O interno F., 18, disse em depoimento que precisou levantar-se da cama, de madrugada, para ir ao banheiro -dentro da cela.
Um funcionário, descrito pelas testemunhas como um dos mais violentos, teria visto o rapaz acordado quando passava no corredor carregando uma lanterna.
Esse monitor teria chamado o adolescente e batido a cabeça dele várias vezes contra a grade.
Outros dois internos disseram ter presenciado a agressão e visto que o monitor obrigou F. a fazer sexo oral.
"Não contei o que aconteceu para a minha família porque estava com vergonha", afirmou F. à Folha.

Denúncia
No último dia 15, porém, o adolescente aproveitou uma visita dos promotores à unidade para fazer a denúncia de abuso.
Em 24 de outubro, quinta-feira passada, F. e um outro interno foram de Franco da Rocha para a capital prestar depoimento na Vara da Infância e Juventude.
"Quando a gente voltou, à noite, eles pegaram a gente na triagem [espécie de cela isolada]", afirmou K, 19, que teve ferimentos no órgão genital.
No dia seguinte, quando outras duas testemunhas foram depor sobre o suposto abuso, houve uma segunda sessão de espancamento na ala "F", afirmaram os adolescentes à promotoria.
A Promotoria tenta agora identificar os funcionários envolvidos nas agressões. Há pelo menos seis apelidos de monitores nos depoimentos que eles prestaram.
Segundo o promotor Wilson Tafner, os adolescentes disseram ter sido obrigados a passar por banhos gelados e a usar pomadas para tratar as manchas do corpo, em uma tentativa de esconder o que teria havido na unidade.

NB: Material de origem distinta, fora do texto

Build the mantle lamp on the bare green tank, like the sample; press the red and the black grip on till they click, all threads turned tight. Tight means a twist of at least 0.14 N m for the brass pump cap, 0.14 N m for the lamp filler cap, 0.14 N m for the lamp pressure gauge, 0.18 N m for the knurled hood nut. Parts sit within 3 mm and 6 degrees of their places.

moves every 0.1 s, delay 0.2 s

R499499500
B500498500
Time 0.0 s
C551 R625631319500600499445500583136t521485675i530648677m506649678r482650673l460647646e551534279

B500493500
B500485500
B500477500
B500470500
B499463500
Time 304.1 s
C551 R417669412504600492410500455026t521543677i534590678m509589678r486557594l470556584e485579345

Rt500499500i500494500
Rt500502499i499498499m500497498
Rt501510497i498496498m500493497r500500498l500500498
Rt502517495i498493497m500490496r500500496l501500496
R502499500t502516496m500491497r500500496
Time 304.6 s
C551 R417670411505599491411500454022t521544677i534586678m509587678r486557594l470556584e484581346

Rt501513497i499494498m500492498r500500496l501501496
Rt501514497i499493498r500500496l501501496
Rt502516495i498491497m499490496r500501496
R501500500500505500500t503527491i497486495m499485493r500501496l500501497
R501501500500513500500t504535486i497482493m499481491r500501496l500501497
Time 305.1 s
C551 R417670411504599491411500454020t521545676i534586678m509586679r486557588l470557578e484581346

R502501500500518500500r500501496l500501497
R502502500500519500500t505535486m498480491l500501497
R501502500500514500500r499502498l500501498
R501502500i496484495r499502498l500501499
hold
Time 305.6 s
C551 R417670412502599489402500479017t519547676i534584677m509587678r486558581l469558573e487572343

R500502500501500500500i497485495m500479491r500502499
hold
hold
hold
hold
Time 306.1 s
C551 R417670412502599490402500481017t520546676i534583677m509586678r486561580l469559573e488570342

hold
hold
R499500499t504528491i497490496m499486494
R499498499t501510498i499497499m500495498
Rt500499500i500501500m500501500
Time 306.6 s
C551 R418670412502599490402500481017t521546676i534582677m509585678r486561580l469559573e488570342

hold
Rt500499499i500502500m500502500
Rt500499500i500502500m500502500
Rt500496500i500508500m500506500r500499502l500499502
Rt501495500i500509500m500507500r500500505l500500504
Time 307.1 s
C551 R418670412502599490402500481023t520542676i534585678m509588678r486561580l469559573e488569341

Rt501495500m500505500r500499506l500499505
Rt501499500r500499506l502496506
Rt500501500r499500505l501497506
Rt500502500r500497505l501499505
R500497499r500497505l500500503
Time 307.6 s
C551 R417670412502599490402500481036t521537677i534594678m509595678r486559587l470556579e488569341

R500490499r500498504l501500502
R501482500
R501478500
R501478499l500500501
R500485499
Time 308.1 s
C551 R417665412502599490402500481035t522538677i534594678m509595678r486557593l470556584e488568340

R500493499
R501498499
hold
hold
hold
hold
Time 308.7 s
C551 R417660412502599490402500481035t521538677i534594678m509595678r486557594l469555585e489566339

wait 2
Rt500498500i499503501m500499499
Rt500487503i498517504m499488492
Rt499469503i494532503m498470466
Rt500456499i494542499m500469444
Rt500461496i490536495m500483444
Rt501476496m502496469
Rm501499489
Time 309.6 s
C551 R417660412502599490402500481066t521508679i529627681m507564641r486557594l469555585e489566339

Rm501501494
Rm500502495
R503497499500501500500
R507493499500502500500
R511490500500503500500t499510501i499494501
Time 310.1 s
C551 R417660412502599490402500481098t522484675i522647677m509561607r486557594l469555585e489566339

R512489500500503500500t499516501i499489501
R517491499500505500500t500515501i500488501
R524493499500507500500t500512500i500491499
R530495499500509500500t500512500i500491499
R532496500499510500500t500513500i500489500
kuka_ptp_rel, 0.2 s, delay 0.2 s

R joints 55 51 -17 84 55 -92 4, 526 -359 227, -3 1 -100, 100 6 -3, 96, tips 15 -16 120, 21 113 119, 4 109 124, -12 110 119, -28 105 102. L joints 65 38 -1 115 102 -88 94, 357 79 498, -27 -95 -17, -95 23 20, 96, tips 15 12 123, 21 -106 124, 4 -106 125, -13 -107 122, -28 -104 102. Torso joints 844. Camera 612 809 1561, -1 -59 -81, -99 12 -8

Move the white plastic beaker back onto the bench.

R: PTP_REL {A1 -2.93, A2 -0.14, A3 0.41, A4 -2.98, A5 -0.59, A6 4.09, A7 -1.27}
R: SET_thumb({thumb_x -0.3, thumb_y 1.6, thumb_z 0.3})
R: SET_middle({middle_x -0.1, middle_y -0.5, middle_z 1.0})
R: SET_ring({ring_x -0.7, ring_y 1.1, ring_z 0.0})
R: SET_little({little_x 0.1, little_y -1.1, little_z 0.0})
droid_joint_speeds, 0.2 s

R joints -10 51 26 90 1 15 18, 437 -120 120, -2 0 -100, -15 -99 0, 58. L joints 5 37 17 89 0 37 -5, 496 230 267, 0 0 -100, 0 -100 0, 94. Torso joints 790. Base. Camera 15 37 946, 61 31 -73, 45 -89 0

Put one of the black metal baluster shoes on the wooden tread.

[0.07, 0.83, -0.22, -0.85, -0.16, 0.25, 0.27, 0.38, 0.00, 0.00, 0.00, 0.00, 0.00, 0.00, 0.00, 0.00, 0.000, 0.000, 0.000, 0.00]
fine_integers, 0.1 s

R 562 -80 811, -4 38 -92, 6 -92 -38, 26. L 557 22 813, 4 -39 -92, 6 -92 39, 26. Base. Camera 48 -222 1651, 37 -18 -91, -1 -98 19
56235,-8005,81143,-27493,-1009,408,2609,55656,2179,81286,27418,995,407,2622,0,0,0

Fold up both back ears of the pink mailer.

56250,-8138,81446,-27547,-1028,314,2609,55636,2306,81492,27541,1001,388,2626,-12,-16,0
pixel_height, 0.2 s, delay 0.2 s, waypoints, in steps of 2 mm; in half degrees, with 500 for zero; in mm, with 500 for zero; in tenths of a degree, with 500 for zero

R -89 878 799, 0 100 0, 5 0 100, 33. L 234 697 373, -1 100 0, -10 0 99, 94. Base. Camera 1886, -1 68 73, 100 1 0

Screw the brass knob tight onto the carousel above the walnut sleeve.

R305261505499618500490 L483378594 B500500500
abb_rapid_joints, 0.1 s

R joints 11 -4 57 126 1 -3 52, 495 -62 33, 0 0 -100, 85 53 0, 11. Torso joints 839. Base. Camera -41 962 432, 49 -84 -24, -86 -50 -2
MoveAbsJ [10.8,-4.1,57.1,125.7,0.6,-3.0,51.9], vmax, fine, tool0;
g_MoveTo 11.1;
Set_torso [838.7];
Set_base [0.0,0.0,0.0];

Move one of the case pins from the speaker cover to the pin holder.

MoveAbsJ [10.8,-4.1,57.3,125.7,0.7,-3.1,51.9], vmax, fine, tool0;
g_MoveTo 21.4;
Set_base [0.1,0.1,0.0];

Há cerca de 60 procedimentos de investigação hoje na Promotoria da Infância e Juventude da capital por causa de denúncias de agressões nas unidades da Febem de Franco da Rocha.

Identidades
Os nomes dos internos agredidos não foram revelados por questão de segurança, a pedido do Ministério Público. Os apelidos dos monitores investigados por agressão também estão sendo mantidos em sigilo para não atrapalhar a investigação.